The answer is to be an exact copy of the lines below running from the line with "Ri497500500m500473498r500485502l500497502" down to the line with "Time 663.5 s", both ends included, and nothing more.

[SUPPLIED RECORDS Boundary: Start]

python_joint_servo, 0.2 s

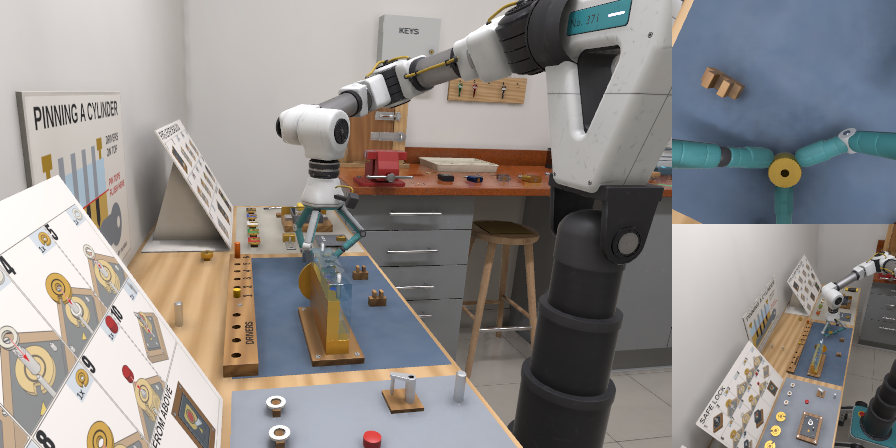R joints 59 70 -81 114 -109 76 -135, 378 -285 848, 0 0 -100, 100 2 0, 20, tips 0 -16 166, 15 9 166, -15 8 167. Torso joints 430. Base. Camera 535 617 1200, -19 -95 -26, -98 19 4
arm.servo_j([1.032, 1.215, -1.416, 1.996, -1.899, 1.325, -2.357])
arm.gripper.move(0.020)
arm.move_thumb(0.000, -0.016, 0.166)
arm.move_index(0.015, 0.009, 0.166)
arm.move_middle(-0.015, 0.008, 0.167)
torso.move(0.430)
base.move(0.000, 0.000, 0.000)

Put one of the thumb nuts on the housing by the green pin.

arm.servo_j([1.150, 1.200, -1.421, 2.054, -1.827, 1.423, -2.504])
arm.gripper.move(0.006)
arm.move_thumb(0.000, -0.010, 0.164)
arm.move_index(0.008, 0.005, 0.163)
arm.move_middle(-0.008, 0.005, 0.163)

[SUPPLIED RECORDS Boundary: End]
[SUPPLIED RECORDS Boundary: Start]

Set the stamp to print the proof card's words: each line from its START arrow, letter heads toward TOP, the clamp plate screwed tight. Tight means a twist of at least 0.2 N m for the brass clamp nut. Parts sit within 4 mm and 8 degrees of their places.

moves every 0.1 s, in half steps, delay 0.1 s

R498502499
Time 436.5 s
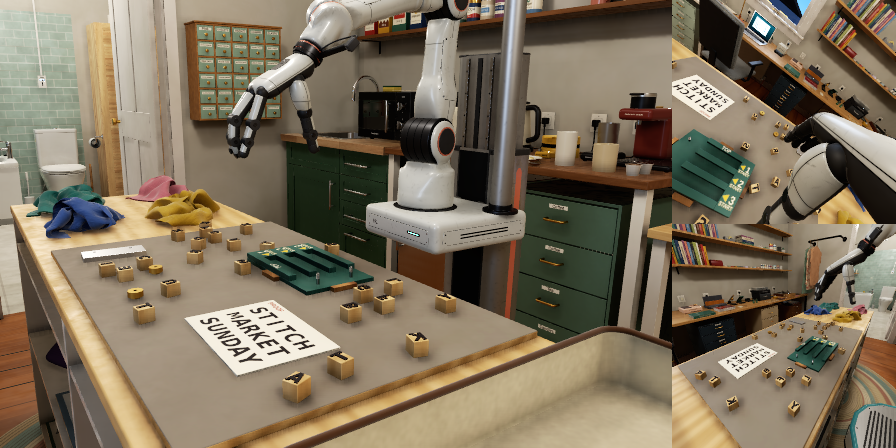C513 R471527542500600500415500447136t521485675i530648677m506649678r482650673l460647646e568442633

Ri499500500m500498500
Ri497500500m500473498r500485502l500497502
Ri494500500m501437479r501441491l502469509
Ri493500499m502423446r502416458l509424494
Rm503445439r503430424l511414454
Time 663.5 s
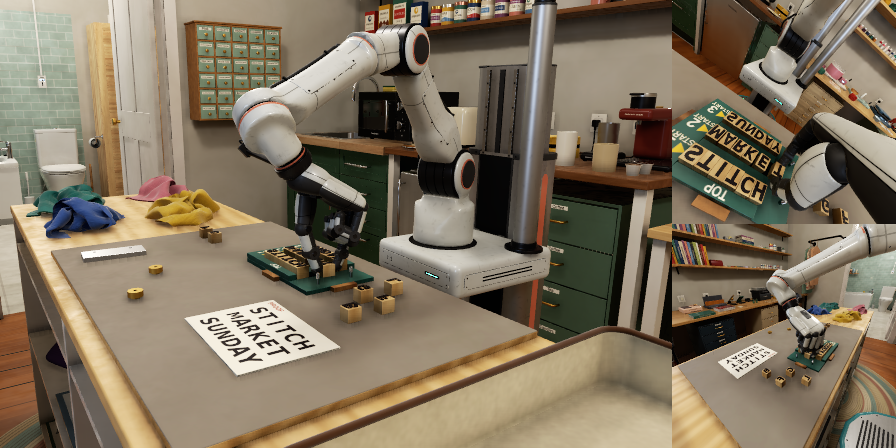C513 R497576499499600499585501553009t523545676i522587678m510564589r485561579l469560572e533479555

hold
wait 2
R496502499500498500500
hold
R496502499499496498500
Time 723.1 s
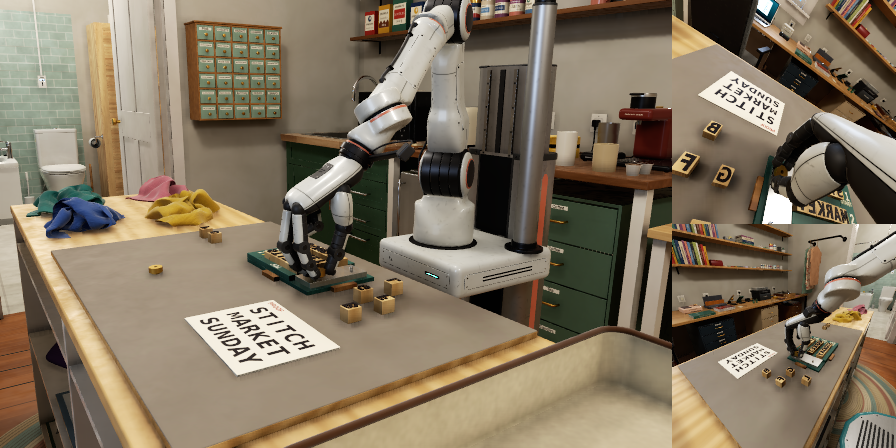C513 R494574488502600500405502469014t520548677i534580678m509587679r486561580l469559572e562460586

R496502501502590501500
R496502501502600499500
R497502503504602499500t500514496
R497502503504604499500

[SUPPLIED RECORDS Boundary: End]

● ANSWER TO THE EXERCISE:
Ri497500500m500473498r500485502l500497502
Ri494500500m501437479r501441491l502469509
Ri493500499m502423446r502416458l509424494
Rm503445439r503430424l511414454
Time 663.5 s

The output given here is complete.